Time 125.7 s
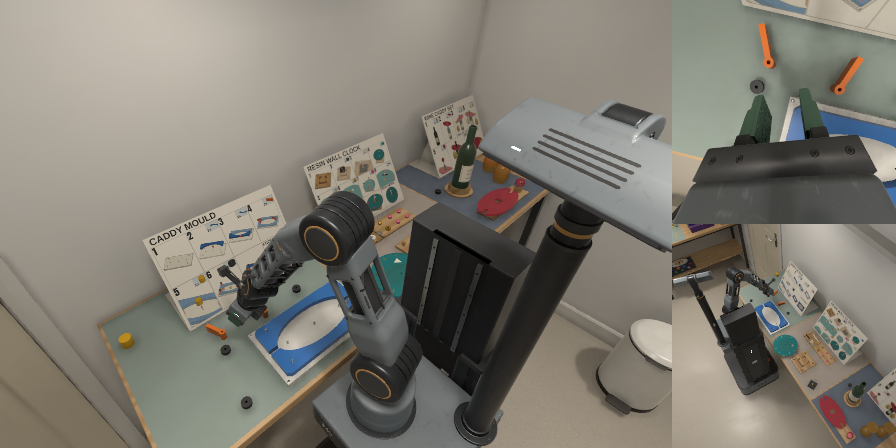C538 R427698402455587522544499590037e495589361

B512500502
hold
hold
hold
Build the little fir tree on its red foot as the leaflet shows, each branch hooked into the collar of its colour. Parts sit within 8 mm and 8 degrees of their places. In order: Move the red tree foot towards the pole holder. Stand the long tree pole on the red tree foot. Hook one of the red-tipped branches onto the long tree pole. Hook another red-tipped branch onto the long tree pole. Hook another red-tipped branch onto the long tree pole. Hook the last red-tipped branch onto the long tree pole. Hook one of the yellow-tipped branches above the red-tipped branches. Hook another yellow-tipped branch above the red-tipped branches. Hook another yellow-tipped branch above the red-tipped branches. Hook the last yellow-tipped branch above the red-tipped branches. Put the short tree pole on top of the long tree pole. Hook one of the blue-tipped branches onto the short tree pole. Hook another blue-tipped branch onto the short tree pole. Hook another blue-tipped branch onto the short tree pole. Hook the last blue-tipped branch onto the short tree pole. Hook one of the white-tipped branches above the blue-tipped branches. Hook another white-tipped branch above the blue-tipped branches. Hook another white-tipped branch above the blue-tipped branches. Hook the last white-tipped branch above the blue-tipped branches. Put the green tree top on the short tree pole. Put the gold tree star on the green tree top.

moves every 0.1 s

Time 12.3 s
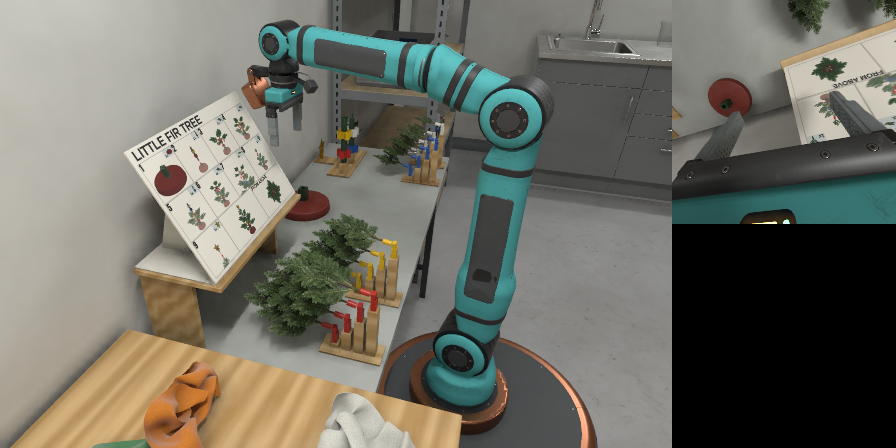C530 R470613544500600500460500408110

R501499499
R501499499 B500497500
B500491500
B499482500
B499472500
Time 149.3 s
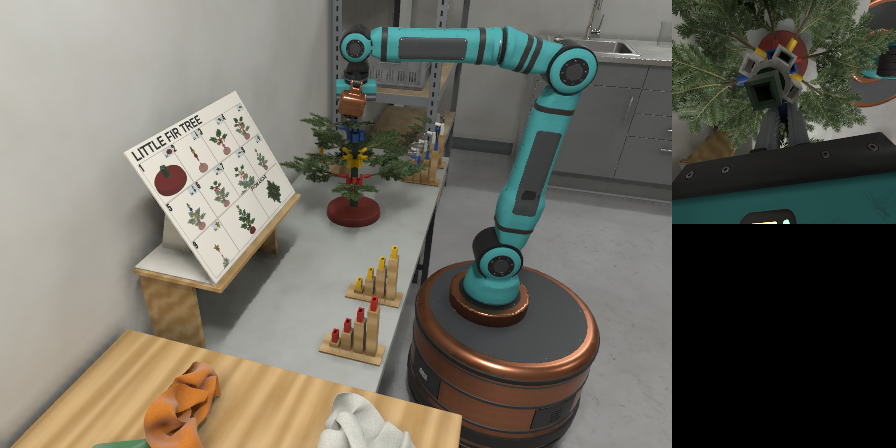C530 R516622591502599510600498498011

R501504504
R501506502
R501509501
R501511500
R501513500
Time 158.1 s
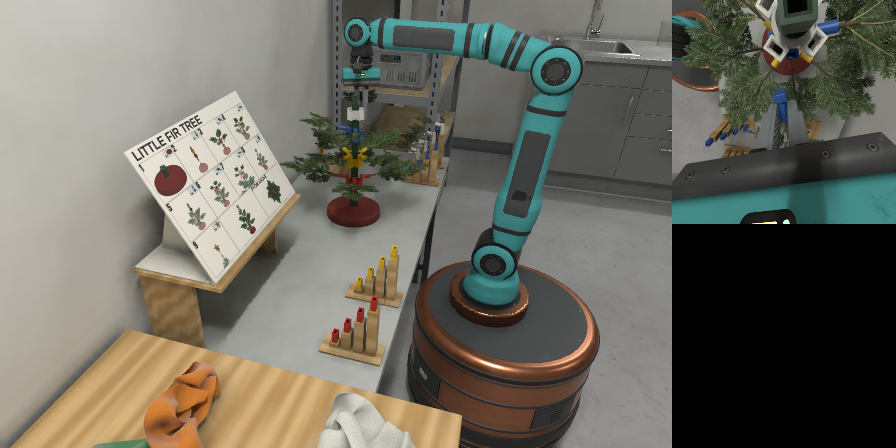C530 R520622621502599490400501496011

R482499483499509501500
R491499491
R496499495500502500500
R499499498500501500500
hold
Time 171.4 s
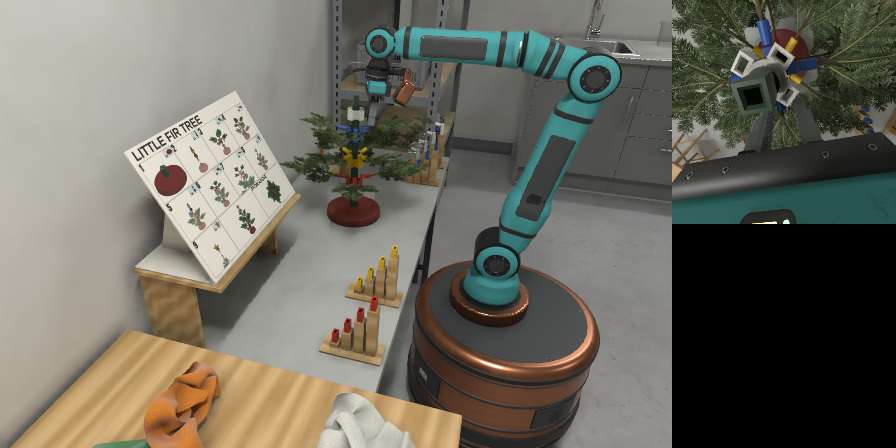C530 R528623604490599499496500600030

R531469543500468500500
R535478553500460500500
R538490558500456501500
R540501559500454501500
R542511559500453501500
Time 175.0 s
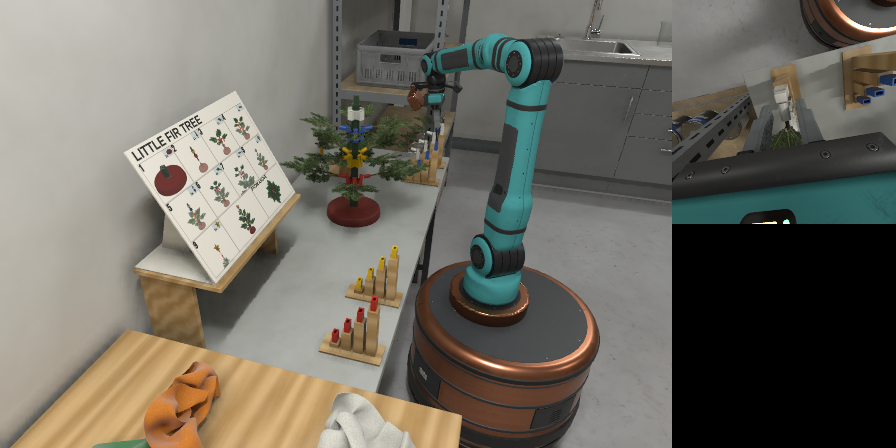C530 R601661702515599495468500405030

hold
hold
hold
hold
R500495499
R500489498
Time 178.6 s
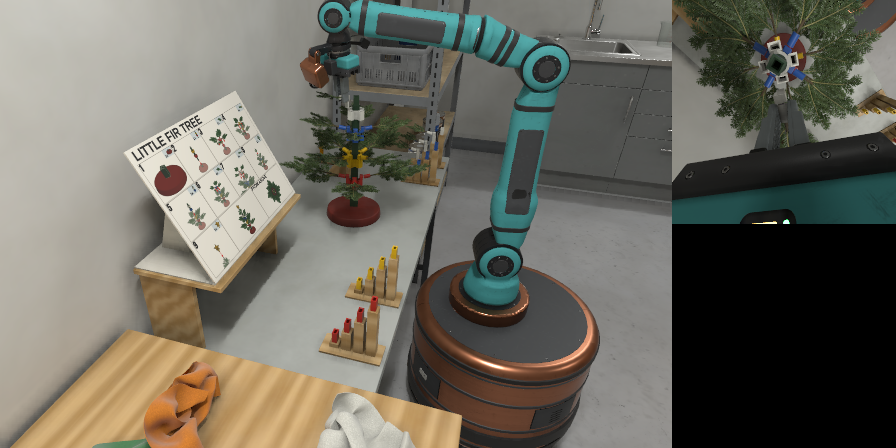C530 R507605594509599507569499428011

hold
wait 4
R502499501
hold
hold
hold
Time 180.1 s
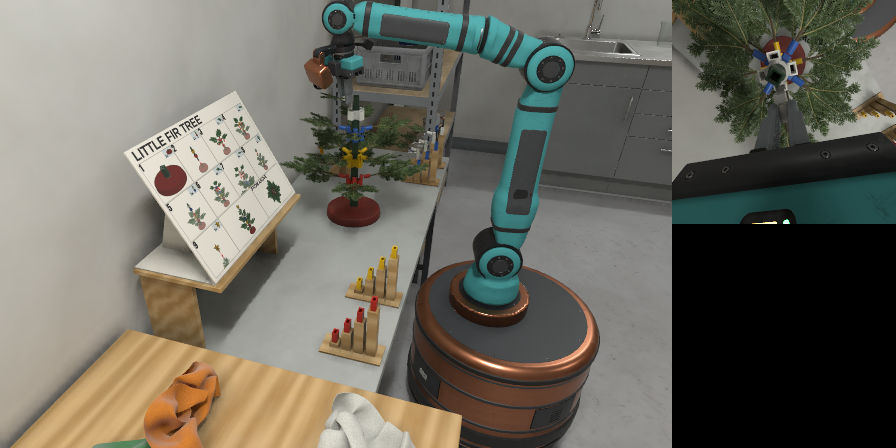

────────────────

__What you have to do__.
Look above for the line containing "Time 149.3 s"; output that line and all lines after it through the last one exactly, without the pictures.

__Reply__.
Time 149.3 s
C530 R516622591502599510600498498011

R501504504
R501506502
R501509501
R501511500
R501513500
Time 158.1 s
C530 R520622621502599490400501496011

R482499483499509501500
R491499491
R496499495500502500500
R499499498500501500500
hold
Time 171.4 s
C530 R528623604490599499496500600030

R531469543500468500500
R535478553500460500500
R538490558500456501500
R540501559500454501500
R542511559500453501500
Time 175.0 s
C530 R601661702515599495468500405030

hold
hold
hold
hold
R500495499
R500489498
Time 178.6 s
C530 R507605594509599507569499428011

hold
wait 4
R502499501
hold
hold
hold
Time 180.1 s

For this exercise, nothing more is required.